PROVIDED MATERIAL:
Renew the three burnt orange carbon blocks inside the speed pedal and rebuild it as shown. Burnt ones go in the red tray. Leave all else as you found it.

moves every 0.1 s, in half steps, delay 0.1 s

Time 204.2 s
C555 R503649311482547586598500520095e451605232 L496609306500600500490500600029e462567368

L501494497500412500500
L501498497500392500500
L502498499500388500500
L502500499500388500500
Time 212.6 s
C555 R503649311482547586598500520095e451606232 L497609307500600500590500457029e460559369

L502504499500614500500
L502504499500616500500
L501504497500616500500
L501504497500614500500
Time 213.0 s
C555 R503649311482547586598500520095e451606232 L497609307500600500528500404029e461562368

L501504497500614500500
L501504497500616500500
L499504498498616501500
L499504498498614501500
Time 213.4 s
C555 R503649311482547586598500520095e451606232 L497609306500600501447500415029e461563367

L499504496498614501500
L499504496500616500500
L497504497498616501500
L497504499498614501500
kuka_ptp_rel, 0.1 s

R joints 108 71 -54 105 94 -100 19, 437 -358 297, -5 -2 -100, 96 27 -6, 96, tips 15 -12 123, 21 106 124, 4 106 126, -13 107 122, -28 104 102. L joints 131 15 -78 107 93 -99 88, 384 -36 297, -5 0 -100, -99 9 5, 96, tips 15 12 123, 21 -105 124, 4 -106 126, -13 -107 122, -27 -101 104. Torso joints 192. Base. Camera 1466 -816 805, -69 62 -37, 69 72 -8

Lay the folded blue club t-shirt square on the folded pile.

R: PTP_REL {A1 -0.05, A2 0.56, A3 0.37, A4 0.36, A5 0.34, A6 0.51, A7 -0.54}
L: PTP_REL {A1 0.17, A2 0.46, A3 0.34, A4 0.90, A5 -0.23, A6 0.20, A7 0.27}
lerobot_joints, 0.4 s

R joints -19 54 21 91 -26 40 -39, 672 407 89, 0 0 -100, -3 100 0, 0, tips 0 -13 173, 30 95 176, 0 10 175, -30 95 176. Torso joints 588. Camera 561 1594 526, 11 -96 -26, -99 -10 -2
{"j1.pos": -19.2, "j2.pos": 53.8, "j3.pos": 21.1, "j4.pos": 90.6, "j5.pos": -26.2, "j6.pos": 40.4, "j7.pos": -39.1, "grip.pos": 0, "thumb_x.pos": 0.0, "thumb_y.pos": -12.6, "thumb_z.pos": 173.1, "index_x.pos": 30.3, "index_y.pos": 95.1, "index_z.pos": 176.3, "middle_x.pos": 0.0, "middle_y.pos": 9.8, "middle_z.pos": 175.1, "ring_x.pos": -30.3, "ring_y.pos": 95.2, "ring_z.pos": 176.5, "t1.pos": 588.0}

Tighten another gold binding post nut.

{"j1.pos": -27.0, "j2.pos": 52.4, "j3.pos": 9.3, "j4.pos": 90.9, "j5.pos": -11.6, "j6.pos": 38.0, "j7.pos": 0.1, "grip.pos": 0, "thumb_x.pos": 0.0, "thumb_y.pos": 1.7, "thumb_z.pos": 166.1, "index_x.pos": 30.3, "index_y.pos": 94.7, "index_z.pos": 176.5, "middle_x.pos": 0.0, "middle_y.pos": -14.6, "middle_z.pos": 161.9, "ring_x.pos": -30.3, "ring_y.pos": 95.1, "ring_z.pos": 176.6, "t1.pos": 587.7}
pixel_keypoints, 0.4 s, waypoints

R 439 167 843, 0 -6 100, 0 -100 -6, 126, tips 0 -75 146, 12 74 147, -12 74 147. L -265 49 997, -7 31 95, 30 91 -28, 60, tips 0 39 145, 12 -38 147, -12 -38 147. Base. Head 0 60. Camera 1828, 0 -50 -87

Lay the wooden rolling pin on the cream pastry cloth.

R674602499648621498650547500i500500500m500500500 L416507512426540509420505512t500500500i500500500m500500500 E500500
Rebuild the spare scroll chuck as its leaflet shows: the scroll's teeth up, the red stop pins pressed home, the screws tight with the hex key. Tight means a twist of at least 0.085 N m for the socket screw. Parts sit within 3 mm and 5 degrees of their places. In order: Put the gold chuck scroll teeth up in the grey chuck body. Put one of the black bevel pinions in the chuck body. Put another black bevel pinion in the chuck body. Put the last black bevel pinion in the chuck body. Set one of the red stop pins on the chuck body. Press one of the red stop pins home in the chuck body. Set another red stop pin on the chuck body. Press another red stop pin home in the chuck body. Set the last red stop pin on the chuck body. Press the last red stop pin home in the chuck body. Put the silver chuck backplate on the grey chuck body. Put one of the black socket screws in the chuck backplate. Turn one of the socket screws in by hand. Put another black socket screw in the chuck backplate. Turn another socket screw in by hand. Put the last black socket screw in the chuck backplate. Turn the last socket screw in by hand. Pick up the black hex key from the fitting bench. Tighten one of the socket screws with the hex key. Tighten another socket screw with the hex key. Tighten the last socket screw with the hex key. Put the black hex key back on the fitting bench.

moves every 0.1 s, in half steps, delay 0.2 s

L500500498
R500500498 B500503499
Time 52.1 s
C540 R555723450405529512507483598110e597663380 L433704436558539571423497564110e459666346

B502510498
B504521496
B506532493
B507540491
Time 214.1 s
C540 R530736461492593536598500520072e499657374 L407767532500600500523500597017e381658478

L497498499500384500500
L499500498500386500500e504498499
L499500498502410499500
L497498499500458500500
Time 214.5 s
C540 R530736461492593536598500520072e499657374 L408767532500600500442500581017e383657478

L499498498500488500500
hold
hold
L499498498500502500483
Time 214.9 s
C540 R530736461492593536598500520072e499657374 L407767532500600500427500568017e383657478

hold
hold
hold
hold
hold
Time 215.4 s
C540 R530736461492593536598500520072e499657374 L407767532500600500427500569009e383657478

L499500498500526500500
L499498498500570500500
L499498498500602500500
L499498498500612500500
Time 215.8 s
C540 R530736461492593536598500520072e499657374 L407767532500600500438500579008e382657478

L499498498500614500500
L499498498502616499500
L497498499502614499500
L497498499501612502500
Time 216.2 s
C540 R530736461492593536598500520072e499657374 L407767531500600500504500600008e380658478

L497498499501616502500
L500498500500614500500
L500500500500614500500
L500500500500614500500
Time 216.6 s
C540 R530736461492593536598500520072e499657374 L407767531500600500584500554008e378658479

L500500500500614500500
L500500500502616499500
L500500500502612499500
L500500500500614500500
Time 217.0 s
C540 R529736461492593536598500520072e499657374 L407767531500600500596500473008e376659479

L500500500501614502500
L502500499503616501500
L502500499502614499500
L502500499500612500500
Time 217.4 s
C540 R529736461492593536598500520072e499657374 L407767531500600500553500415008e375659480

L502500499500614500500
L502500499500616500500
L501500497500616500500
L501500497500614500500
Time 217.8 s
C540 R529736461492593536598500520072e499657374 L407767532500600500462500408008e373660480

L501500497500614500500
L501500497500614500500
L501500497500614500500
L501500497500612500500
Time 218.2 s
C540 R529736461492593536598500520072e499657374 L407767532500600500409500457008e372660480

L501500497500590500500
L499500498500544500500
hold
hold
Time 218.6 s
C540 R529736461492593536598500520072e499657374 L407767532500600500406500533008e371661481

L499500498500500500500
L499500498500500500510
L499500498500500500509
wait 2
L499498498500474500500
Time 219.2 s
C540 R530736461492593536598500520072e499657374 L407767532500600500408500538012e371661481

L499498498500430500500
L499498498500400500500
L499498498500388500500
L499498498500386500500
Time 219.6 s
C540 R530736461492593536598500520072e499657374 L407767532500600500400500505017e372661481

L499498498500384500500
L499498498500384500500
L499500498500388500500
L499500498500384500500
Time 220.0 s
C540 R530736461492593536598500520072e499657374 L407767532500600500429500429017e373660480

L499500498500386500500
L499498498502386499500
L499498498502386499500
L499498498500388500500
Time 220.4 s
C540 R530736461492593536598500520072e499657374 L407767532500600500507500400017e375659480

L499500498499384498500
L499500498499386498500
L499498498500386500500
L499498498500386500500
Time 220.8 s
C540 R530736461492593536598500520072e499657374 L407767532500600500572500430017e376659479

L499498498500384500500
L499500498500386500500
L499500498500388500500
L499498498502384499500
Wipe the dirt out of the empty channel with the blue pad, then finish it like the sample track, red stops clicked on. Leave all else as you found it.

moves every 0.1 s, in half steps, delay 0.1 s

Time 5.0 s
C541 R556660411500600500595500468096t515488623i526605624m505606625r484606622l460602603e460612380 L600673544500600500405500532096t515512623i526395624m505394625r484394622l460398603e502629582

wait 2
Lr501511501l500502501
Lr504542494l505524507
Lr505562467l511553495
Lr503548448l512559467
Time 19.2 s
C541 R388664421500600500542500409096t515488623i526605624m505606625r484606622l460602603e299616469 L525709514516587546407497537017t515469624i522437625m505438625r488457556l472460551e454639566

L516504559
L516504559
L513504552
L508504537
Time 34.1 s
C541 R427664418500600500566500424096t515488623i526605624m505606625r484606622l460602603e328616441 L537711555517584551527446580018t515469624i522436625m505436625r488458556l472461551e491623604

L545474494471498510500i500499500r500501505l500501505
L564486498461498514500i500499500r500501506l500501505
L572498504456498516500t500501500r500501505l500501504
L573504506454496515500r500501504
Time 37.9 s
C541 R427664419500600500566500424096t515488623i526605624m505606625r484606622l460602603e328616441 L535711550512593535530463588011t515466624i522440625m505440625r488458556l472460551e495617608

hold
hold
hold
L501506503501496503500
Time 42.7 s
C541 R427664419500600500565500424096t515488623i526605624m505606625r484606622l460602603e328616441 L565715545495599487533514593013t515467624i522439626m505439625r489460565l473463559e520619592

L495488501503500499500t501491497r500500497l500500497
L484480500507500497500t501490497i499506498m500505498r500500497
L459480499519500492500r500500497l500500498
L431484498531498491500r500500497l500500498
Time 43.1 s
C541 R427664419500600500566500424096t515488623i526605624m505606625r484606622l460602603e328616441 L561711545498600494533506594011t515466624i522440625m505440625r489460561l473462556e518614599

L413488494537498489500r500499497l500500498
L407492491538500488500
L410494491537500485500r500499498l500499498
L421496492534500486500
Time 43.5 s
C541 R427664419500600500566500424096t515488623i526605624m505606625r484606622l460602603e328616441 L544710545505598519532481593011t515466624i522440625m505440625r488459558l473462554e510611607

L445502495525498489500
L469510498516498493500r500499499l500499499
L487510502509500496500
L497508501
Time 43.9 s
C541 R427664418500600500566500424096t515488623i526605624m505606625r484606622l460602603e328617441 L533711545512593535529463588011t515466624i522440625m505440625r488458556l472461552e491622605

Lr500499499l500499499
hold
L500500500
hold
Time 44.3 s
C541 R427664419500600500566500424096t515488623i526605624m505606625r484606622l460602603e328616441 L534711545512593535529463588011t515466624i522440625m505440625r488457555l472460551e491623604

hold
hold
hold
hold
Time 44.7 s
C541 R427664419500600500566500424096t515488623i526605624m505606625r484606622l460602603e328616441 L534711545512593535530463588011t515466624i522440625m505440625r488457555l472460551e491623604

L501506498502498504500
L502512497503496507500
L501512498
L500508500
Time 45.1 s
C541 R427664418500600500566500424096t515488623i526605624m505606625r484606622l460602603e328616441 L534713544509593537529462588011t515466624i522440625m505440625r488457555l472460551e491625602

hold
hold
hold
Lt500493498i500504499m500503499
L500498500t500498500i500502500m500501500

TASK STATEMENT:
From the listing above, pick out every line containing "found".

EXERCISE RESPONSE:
Renew the three burnt orange carbon blocks inside the speed pedal and rebuild it as shown. Burnt ones go in the red tray. Leave all else as you found it.
Wipe the dirt out of the empty channel with the blue pad, then finish it like the sample track, red stops clicked on. Leave all else as you found it.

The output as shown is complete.